Fatal errors are signaled with stop() and force all execution of code to stop triggering an error.
Warnings are generated with warning() and display potential problems. Warnings do not stop code from executing.
Messages can also be passed using message(), which pass along information.

Bugs without warning/error

In other cases, we will have bugs in our code that don’t necessarily give a warning or an error.

How do we identify these bugs?
How can we exit a case where:
- R is running and may be stuck?
- the code won’t execute because of misaligned parenthesis, braces, brackets?

Note: NA values often return a warning message, but not always.

Exercise

surveys <- read_csv("https://math.montana.edu/shancock/data/animal_survey.csv")

Debug the following code:

surveys %>%
  filter(!is.na(weight)) %>%
  group_by(sex) %>%
  summarize(
    mean-wgt = mean(weight),
    sd_wgt = sd(weight),
    max_wgt = max(weight)
  ) %>%
  select(weight, species)

Solution

# your solution here

Solution

surveys %>%
  filter(!is.na(weight)) %>%
  group_by(sex) %>%
  select(weight, species) %>%
  summarize(
    mean_wgt = mean(weight),
    sd_wgt = sd(weight),
    max_wgt = max(weight)
  )

## # A tibble: 3 × 4
##   sex   mean_wgt sd_wgt max_wgt
##   <chr>    <dbl>  <dbl>   <dbl>
## 1 F         42.2   36.8     274
## 2 M         43.0   36.2     280
## 3 <NA>      64.7   62.2     243

Functions

Built in R Functions

To get more details in R, type ?FunctionName. This will open up a help window that displays essential characteristics of the function. For example, with the mean function the following information is shown:

Description: function for the (trimmed) arithmetic mean.

Usage: mean(x, trim = 0, na.rm = FALSE, …)

x: An R object.

trim: the fraction (0 to 0.5) of observations to be trimmed from each end of x before the mean is computed.

na.rm: a logical value indicating whether NA values should be stripped before the computation proceeds.

Writing your own functions

Functions are a way to save elements of code to be used repeatedly.

Syntax

name_of_function <- function(arguments) {
  # Documentation
  body of function...
}

Example

RollDice <- function(num.rolls) {
  # 
  # ARGS: 
  # RETURNS: 
  sample(6, num.rolls, replace = T)
}
RollDice(2)

## [1] 1 5

Style: Functions

Opening curly brace should never go on its own line and should always be followed by a new line
Closing curly brace should always go on its own line, unless it’s followed by else
If needed, place each argument on its own line, and indent to match the opening ( of function OR double-indent (four spaces)
Space between closing ) of function arguments and start of function {

Organization: Functions

Functions should contain a comments section immediately below the function definition line. These comments should consist of

a one-sentence description;
a list of the functions arguments, denoted by Args:, with a description of each and
a description of the return value, denoted by Returns:.
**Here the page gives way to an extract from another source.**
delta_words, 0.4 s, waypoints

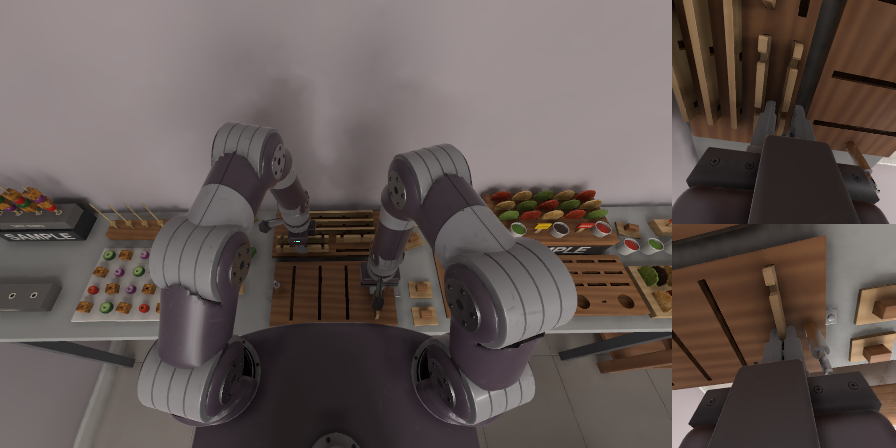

The comments should be descriptive enough that the function can be used without reading the function code.

Exercise: Function Descriptions

Document this function with

a description,
summary of input(s)
summary of outputs

RollDice <- function(num.rolls) {
  # 
  # ARGS:
  # RETURNS: 
  return(sample(6, num.rolls, replace = T))
}

Solution: Function Descriptions

RollDice <- function(num.rolls) {
  # function that returns rolls of dice
  # ARGS: num.rolls - number of rolls
  # RETURNS: vector of num.rolls of a die
  return(sample(6, num.rolls, replace = T))
}
RollDice(2)

## [1] 3 6

Format of an R function

Here is an example (trivial) R function.

SquareRoot <- function(value.in) {
  # function takes square root of value.
  # Args: value.in - numeric value 
  # Returns: the square root of value.in
  value.in ^ .5
}

Square Root Function

Now consider running the function for a few values.

SquareRoot(9)

## [1] 3

SquareRoot(25)

## [1] 5

Now what happens with SquareRoot(-1)?

Square Root Function

SquareRoot(-1)

## [1] NaN

What should happen?

Errors in R functions

Here is an example (trivial) R function.

SquareRoot <- function(value.in) {
  # function takes square root of value.
  # Args: value.in - numeric value 
  # Returns: the square root of value.in
  if (value.in < 0) {
    stop('argument less than zero')
  }
  value.in ^ .5
}

Square Root Function

SquareRoot(-1)

This returns:

> SquareRoot(-1)
Error in SquareRoot(-1) : 
  argument less than zero

Exercise: Writing and Documenting a Function

Use the defined style guidelines to create an R script that:

Takes a state abbreviation as an input
Imports a file available at: http://math.montana.edu/ahoegh/teaching/stat408/datasets/HousingSales.csv
Creates a subset of housing sales from that state
Returns a vector with the mean closing price in that state

Verify your functions works by running it twice using “MT” and “NE” as inputs.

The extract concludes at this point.